Shockingly when the retail figures for the March quarter of this year came out, it showed what anyone who lives in the real world knew – that people were actually chasing bargains at the end of the year. Because in the March quarter, retail trade was flat – it didn’t increase at all in volume terms. ie we didn’t buy more stuff in January, February and March than we did in the last three months of 2024.  That is not only unusual it is a very bad sign for the economy. It revealed that there was no “genuine improvement”, and the RBA instead should have cut rates in April because (breaking news) households were still struggling!

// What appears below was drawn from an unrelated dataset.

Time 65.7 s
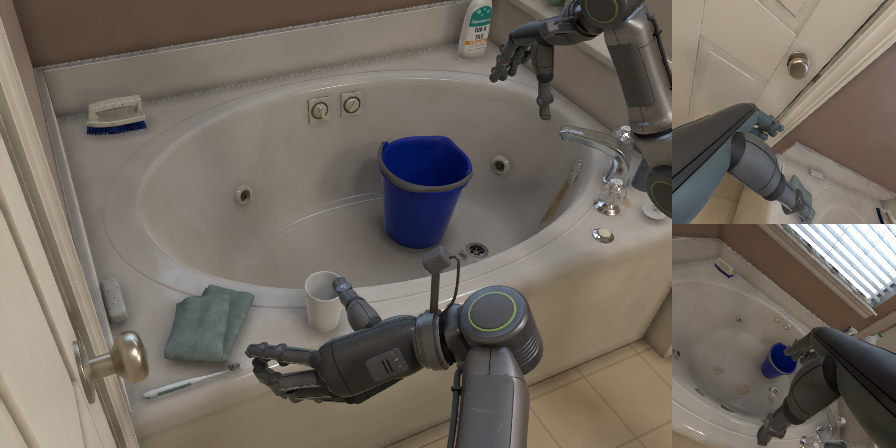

One way we can show this is to look at the total amount of stuff we buy in shops.

Because of population growth and rises in real wages we should buy more than we used to, and the amount we buy should increase at a nice rate.

But right now it is not rising, and worse the total amount of stuff we are buying is much less than is expected given the pre-pandemic trend.

We came out of the lockdowns of the pandemic, and not surprisingly we went shopping. And you can understand the RBA raising interest rates because the amount we were buying was pretty big.

The problem though is the RBA kept raising rates even as we all stopped shopping in a big way. It kept raising rates even when we were buying less stuff than was expected.

Not cutting rates in April was a massive misread of the economy by the RBA.

The market is predicting a cut in interest rates, but should the RBA cut?

Matt Grudnoff
Senior Economist

The answer to this is an emphatic yes. Not only should they cut, but if they were doing their job, they would have already cut multiple times.

The main reason they haven’t is because of their weird obsession with the idea that low unemployment might set off a spike in wages that could drive more inflation.

The RBA believes that Australia’s unemployment rate of 4.1% means we might be experiencing a shortage of workers. Any increase in demand (caused by a decrease in interest rates) could mean that in order to get workers, businesses might be forced to pay them more. The rise in wages would then ‘force’ businesses increasing prices.

To be clear there is zero real world evidence that this is even a remote chance of happening. Unemployment has not been higher than 4.2% for over 3 years and there has been no wages outbreak.

In fact, unemployment has been as low as 3.5% with no massive increase in wages.

The reality is that workers lack the bargaining power to demand higher wages. But this weird obsession the RBA has is why people with mortgages are paying more than they really need to.